La fondation soutient qu’aucun de ses employés n’est affecté à la gestion de ce bien immobilier. Cet élément n’est toutefois pas pertinent, dès lors qu’il apparaît qu’elle en a confié la gestion à une régie immobilière. De même, l’absence de promotion de l’identité du centre par la fondation ressortit à un choix de gestion et de marketing de cette dernière qui ne permet pas de considérer que l’intéressée n’exerce pas une activité de centre commercial. En effet, elle exploite, par la perception de loyers, ce bâtiment, lequel est conçu pour attirer des chalands désirant acquérir des biens ou des services.

Au vu de ces éléments, c’est à juste titre que l’autorité intimée a retenu que la fondation, propriétaire d’un centre commercial qu’elle met en location, exerce une activité soumise à la perception de la taxe.
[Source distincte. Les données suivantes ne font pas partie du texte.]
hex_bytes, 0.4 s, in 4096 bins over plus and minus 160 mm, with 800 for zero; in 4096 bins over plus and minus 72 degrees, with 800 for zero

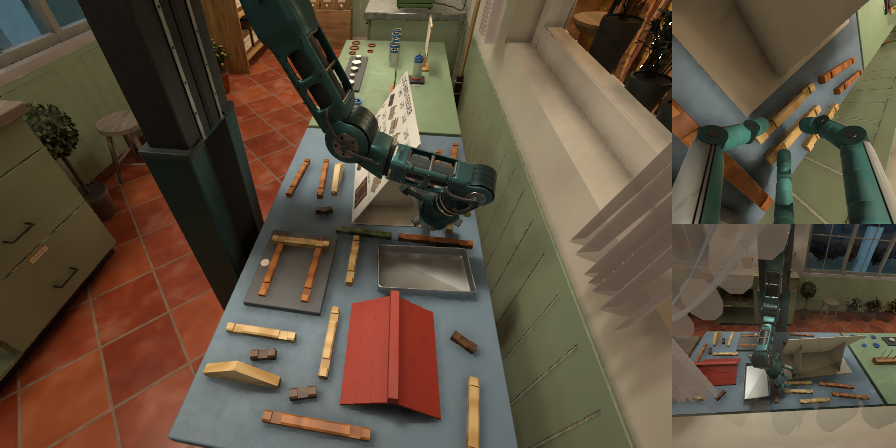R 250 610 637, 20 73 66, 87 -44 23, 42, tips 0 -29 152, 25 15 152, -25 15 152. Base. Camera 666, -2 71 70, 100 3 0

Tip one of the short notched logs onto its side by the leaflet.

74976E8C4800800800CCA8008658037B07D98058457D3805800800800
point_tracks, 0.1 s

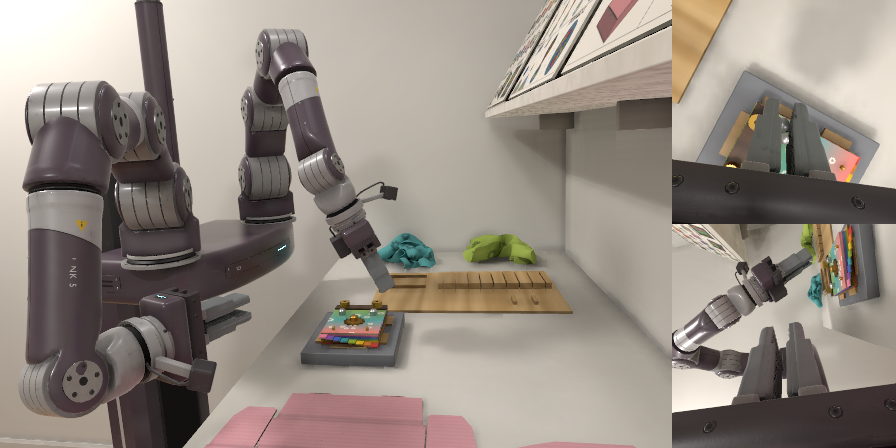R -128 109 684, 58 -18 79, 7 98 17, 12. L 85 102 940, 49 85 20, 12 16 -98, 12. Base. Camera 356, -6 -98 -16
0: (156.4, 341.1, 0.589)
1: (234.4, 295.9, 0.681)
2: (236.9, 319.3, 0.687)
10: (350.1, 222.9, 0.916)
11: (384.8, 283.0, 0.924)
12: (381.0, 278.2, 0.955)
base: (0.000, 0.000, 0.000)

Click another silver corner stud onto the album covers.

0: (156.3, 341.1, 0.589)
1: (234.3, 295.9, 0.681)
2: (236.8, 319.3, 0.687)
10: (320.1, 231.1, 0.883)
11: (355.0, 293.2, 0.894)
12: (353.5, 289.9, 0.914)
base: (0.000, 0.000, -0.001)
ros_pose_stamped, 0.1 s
4) Au vu de ce qui précède, le recours sera rejeté et tant les quatre bordereaux de taxes de promotion du tourisme que les quatre décisions rejetant les oppositions de la fondation seront confirmés.
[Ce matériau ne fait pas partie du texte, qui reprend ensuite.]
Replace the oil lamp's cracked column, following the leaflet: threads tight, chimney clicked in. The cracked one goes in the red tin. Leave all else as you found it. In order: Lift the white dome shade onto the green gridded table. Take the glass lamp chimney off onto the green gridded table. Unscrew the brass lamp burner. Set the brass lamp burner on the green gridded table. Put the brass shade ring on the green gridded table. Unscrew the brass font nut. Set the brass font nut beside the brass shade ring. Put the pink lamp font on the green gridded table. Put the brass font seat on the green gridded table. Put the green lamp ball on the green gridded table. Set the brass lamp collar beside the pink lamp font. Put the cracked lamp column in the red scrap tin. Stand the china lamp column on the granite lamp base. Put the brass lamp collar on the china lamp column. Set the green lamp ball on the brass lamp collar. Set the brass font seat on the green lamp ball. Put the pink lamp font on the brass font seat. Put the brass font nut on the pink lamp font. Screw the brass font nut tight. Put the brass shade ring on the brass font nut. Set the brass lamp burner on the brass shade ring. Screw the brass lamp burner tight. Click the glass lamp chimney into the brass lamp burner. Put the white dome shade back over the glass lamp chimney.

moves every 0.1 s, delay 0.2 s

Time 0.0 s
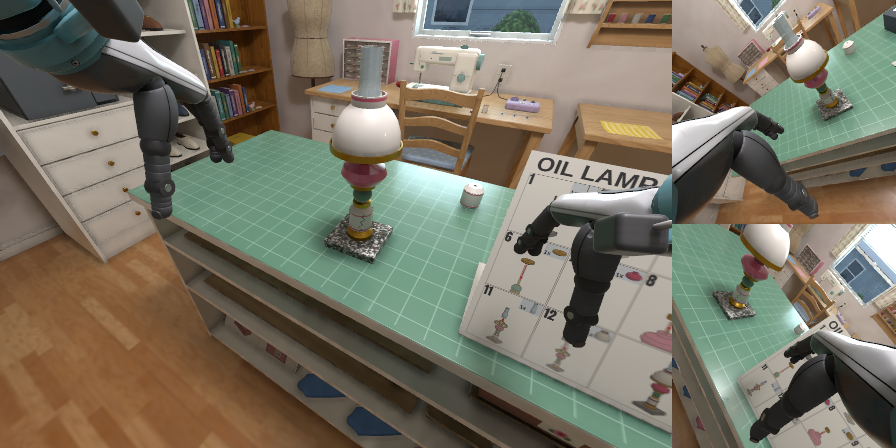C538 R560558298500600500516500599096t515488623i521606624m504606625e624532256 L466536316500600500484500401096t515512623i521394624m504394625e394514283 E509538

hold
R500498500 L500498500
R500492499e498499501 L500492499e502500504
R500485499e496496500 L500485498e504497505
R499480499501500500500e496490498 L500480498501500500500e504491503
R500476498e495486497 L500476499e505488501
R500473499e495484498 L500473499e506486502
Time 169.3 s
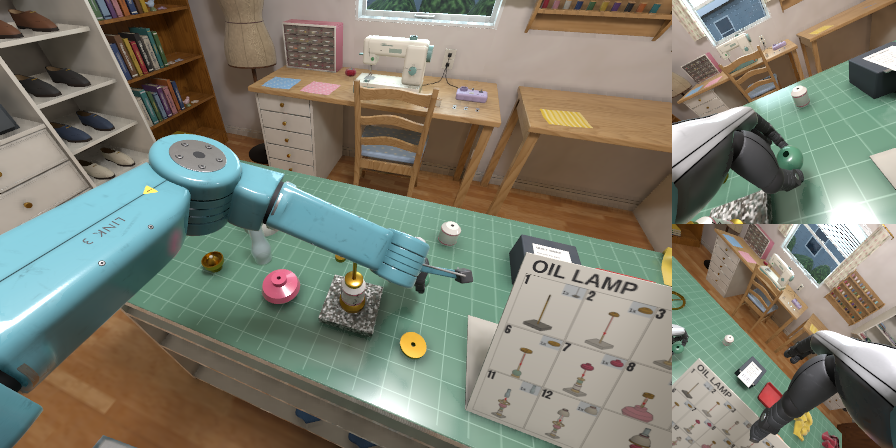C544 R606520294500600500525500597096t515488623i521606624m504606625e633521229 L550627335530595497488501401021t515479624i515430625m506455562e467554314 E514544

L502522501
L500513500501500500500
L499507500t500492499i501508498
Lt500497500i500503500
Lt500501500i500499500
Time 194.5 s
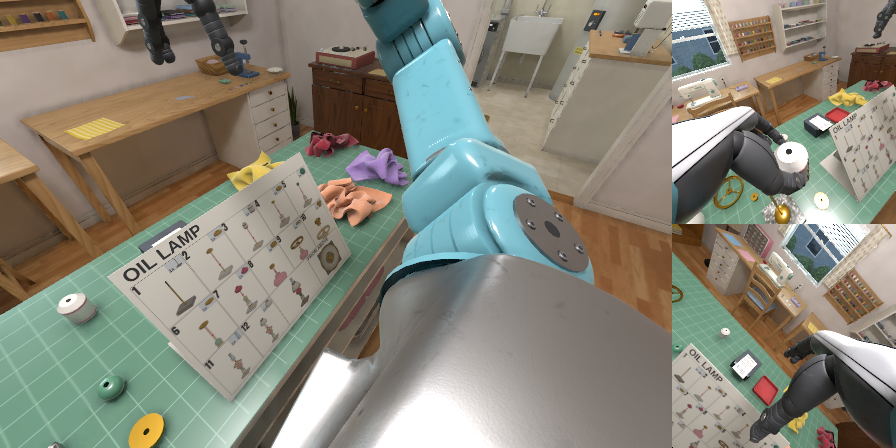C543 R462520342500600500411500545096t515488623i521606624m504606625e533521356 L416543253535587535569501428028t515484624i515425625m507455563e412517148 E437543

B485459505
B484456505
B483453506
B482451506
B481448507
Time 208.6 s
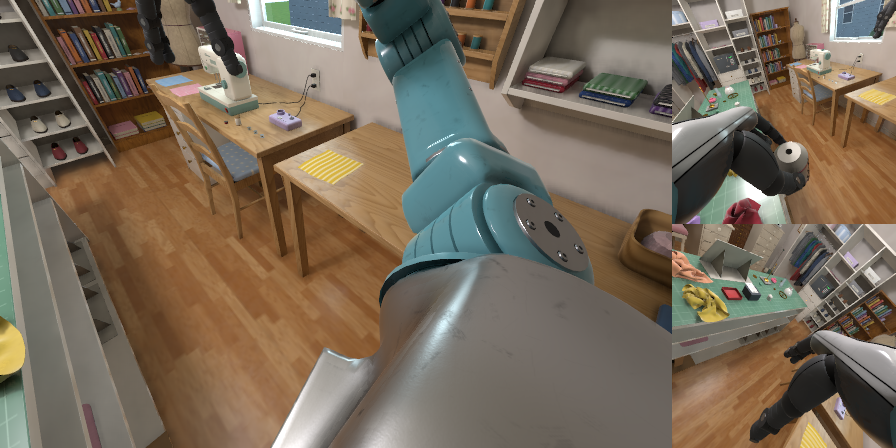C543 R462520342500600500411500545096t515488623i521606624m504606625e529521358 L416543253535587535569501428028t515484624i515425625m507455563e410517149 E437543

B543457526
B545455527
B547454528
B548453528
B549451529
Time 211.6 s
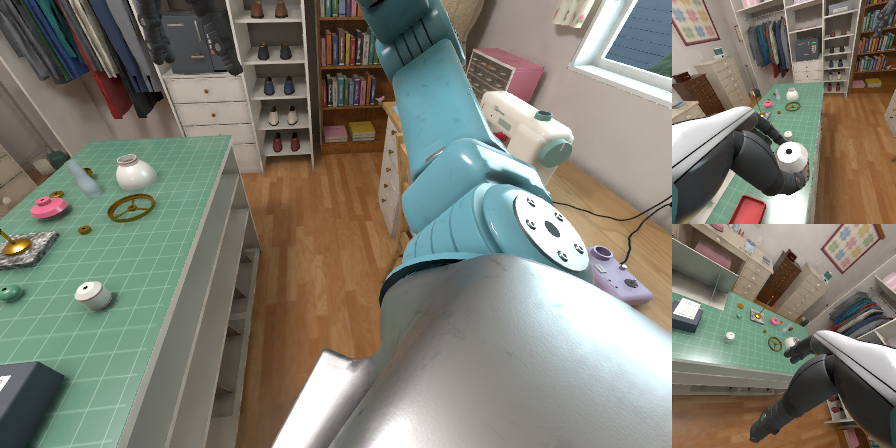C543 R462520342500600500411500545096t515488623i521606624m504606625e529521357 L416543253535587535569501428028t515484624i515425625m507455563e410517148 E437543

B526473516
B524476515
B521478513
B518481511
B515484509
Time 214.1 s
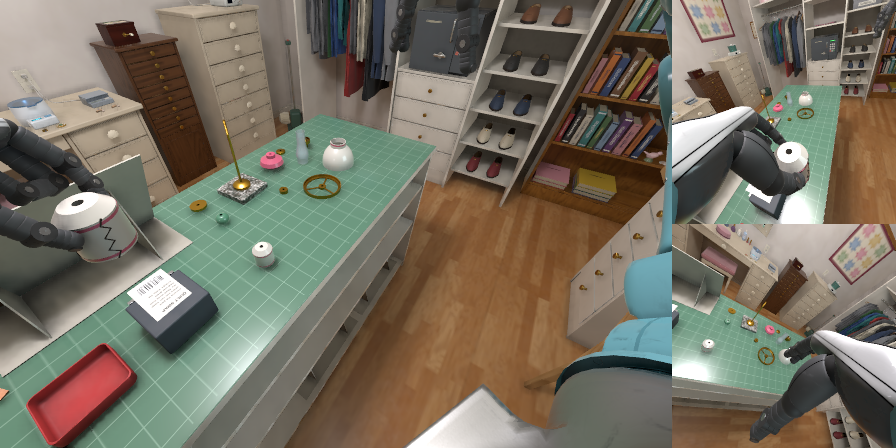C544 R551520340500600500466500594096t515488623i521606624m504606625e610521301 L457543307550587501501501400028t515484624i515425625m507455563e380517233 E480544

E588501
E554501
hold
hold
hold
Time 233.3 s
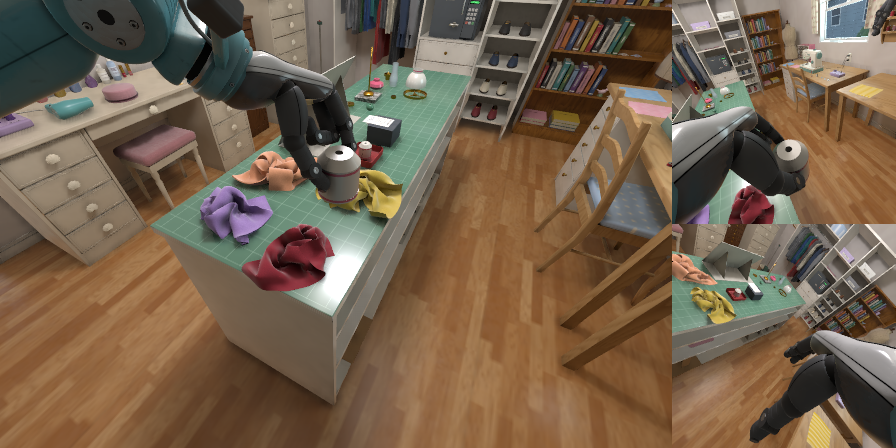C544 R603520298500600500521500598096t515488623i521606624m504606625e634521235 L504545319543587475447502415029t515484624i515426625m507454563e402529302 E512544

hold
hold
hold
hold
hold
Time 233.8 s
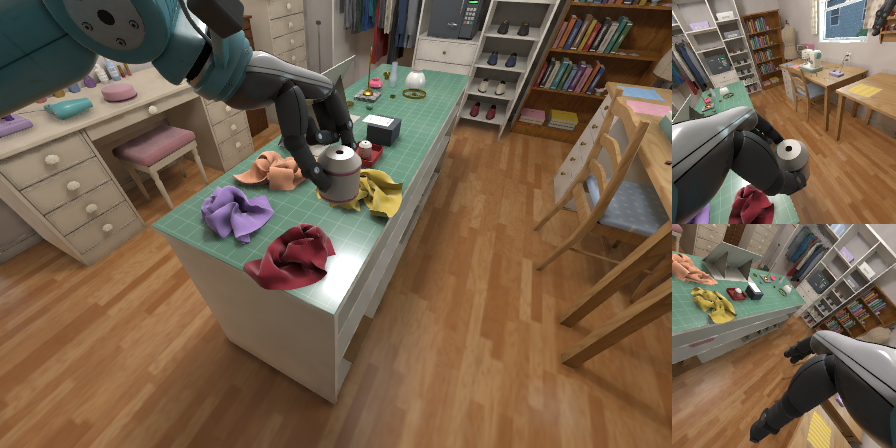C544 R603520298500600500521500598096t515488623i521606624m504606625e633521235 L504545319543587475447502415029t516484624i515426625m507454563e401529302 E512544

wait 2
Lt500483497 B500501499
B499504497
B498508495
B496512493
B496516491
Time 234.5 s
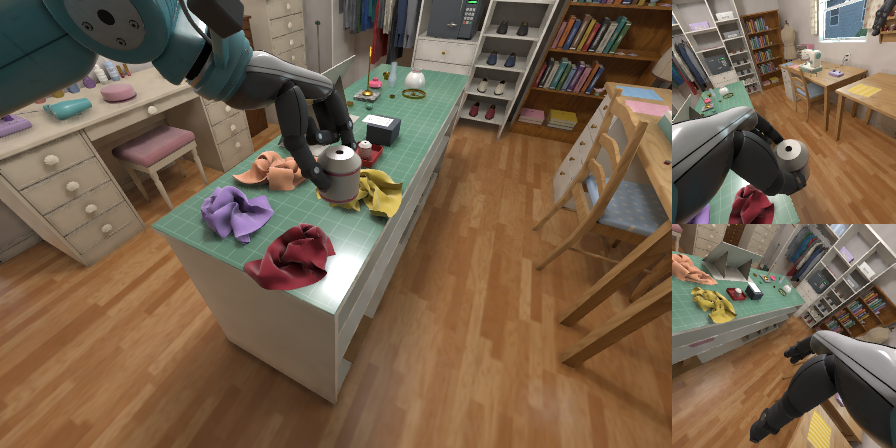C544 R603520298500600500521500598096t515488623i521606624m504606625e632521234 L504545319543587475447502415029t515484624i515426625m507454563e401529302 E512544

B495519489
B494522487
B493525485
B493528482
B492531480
En conséquence, un émolument de CHF 1'500.- sera mis à la charge de la recourante (art. 87 al. 1 LPA). Il ne sera pas alloué d’indemnité de procédure
(art. 87 al. 2 LPA).

* * * * *

PAR CES MOTIFS
LA CHAMBRE ADMINISTRATIVE

à la forme :

déclare recevable les recours interjetés le 16 mars 2017 par A______ contre les décisions sur opposition de l’administration fiscale cantonale des 16 février 2017 et 2 mars 2017 ;

au fond :

les rejette ;

met à la charge de A______ un émolument de CHF 1'500.- ;

dit qu’il n’est pas alloué d’indemnité de procédure ;

dit que, conformément aux art. 82 ss de la loi fédérale sur le Tribunal fédéral du 17 juin 2005 (LTF - RS 173.110), le présent arrêt peut être porté dans les trente jours qui suivent sa notification par-devant le Tribunal fédéral, par la voie du recours en matière de droit public ; le mémoire de recours doit indiquer les conclusions, motifs et moyens de preuve et porter la signature du recourant ou de son mandataire ; il doit être adressé au Tribunal fédéral, 1000 Lausanne 14, par voie postale ou par voie électronique aux conditions de l’art. 42 LTF. Le présent arrêt et les pièces en possession du recourant, invoquées comme moyens de preuve, doivent être joints à l’envoi

communique le présent arrêt à Me Pascal Pétroz, avocat de la recourante ainsi qu’à l’administration fiscale cantonale.

Siégeants : Mme Junod, présidente, MM. Thélin, Dumartheray, Verniory et Pagan, juges.

Au nom de la chambre administrative :

le greffier-juriste :

 

 

F. Scheffre

 

 

la présidente siégeant :

 

 

Ch. Junod

 

 

Copie conforme de cet arrêt a été communiquée aux parties.